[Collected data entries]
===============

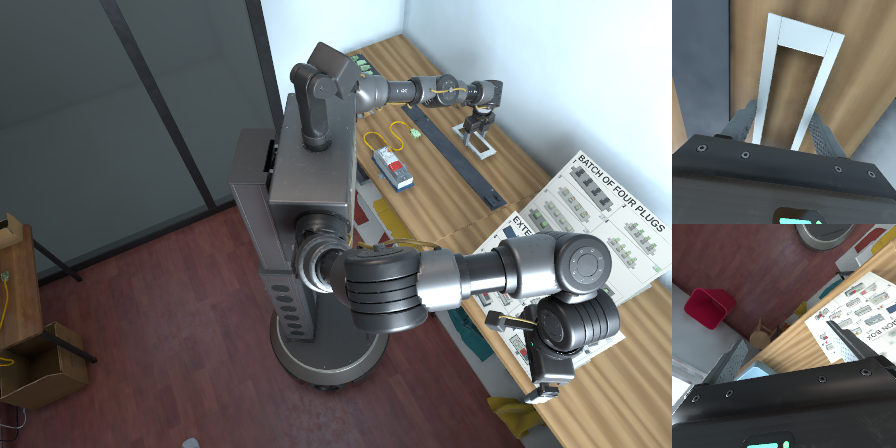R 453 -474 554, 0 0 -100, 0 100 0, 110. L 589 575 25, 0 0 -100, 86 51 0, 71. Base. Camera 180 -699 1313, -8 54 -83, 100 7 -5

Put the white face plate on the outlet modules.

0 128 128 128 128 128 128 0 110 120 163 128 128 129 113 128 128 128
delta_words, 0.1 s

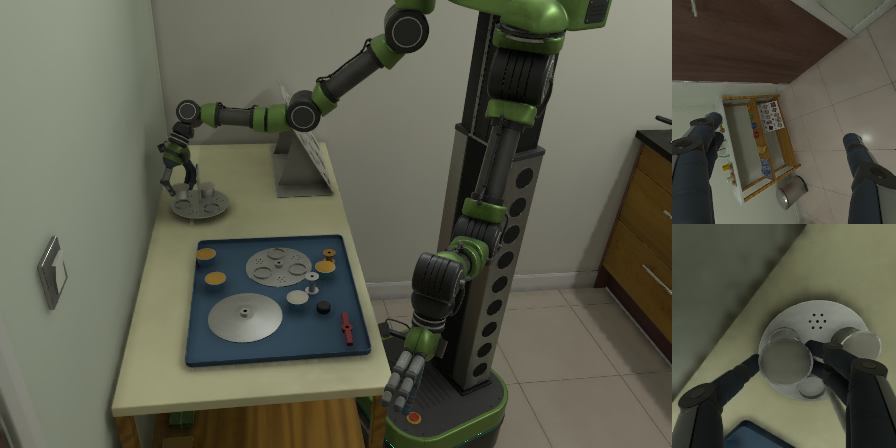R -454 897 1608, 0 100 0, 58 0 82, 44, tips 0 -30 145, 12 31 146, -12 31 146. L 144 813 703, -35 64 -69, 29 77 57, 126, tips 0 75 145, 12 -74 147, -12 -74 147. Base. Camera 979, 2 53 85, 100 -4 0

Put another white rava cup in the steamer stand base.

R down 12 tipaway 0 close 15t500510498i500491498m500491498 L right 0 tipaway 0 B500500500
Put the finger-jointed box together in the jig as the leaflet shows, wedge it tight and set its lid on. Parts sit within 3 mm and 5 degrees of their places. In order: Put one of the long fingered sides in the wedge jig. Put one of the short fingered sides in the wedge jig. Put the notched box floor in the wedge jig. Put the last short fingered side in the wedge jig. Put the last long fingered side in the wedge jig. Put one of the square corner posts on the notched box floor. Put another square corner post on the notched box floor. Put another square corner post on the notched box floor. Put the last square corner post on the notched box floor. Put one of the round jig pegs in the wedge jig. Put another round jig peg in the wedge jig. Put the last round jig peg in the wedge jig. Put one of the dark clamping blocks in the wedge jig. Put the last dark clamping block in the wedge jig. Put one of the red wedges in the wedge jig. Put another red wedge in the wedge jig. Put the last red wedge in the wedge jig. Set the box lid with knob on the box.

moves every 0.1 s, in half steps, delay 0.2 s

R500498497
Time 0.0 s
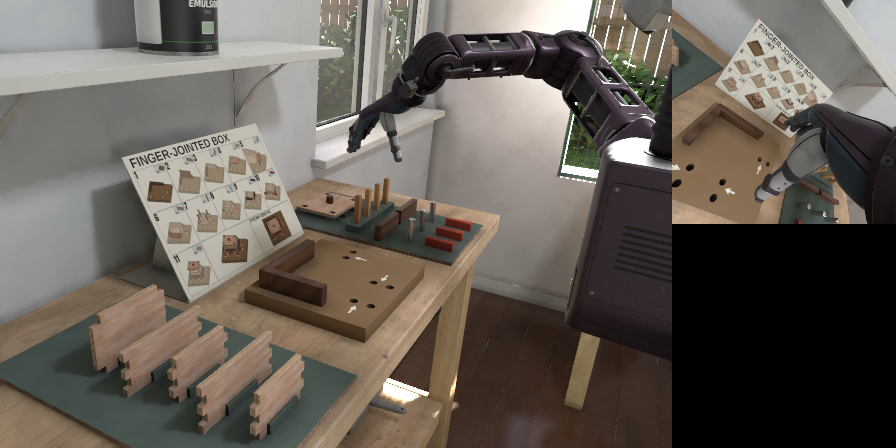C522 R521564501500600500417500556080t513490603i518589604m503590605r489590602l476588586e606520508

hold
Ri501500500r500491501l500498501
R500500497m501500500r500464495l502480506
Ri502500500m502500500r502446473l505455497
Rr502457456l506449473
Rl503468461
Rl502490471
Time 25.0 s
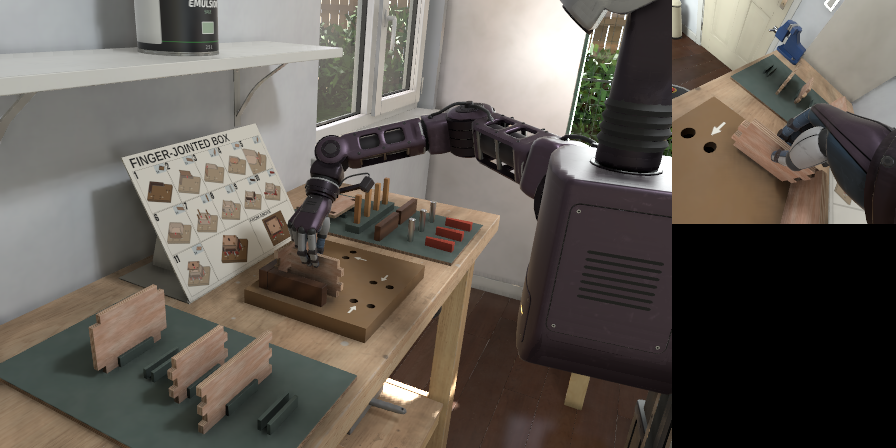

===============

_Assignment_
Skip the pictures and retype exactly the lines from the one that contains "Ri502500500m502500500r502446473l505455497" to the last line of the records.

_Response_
Ri502500500m502500500r502446473l505455497
Rr502457456l506449473
Rl503468461
Rl502490471
Time 25.0 s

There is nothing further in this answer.